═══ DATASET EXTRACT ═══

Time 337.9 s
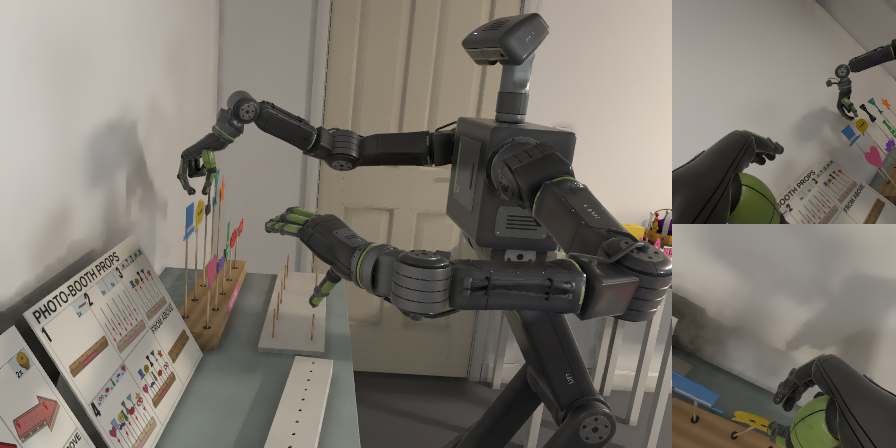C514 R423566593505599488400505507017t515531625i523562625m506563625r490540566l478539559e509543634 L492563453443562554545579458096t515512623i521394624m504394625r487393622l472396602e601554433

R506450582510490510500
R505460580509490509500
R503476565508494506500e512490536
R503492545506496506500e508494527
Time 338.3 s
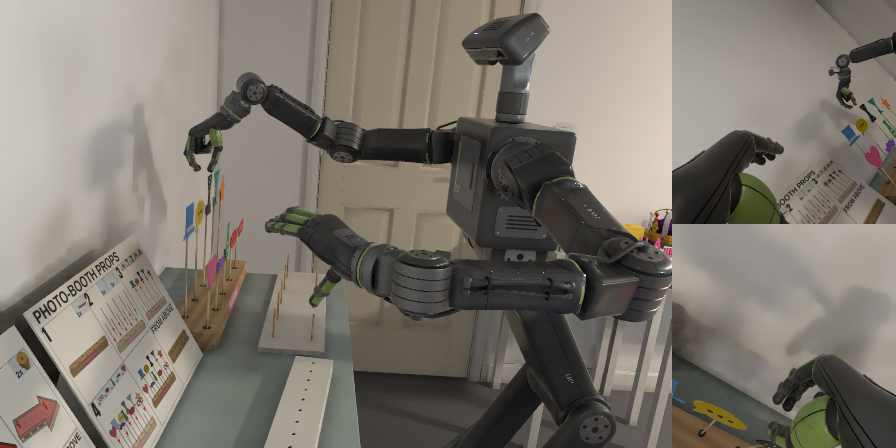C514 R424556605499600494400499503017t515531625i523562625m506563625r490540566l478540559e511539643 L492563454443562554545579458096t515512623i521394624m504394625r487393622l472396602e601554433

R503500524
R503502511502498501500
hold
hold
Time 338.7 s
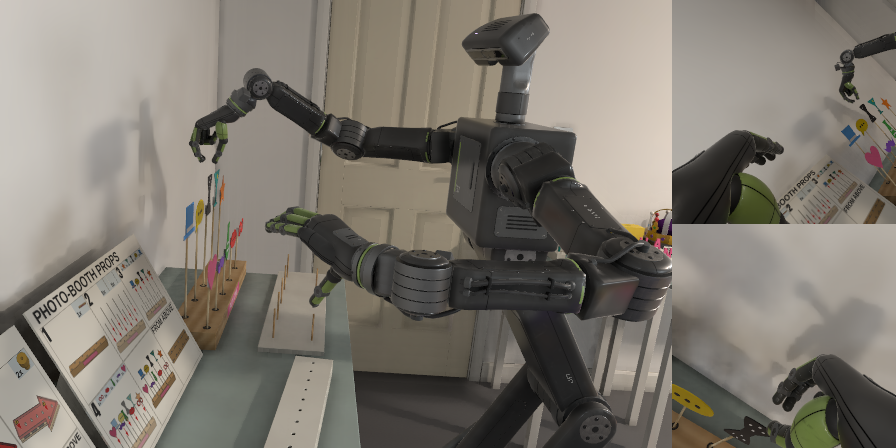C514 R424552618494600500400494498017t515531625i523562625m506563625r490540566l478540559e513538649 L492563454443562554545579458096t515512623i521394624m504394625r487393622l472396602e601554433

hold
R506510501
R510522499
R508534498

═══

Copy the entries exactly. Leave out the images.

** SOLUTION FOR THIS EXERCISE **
Time 337.9 s
C514 R423566593505599488400505507017t515531625i523562625m506563625r490540566l478539559e509543634 L492563453443562554545579458096t515512623i521394624m504394625r487393622l472396602e601554433

R506450582510490510500
R505460580509490509500
R503476565508494506500e512490536
R503492545506496506500e508494527
Time 338.3 s
C514 R424556605499600494400499503017t515531625i523562625m506563625r490540566l478540559e511539643 L492563454443562554545579458096t515512623i521394624m504394625r487393622l472396602e601554433

R503500524
R503502511502498501500
hold
hold
Time 338.7 s
C514 R424552618494600500400494498017t515531625i523562625m506563625r490540566l478540559e513538649 L492563454443562554545579458096t515512623i521394624m504394625r487393622l472396602e601554433

hold
R506510501
R510522499
R508534498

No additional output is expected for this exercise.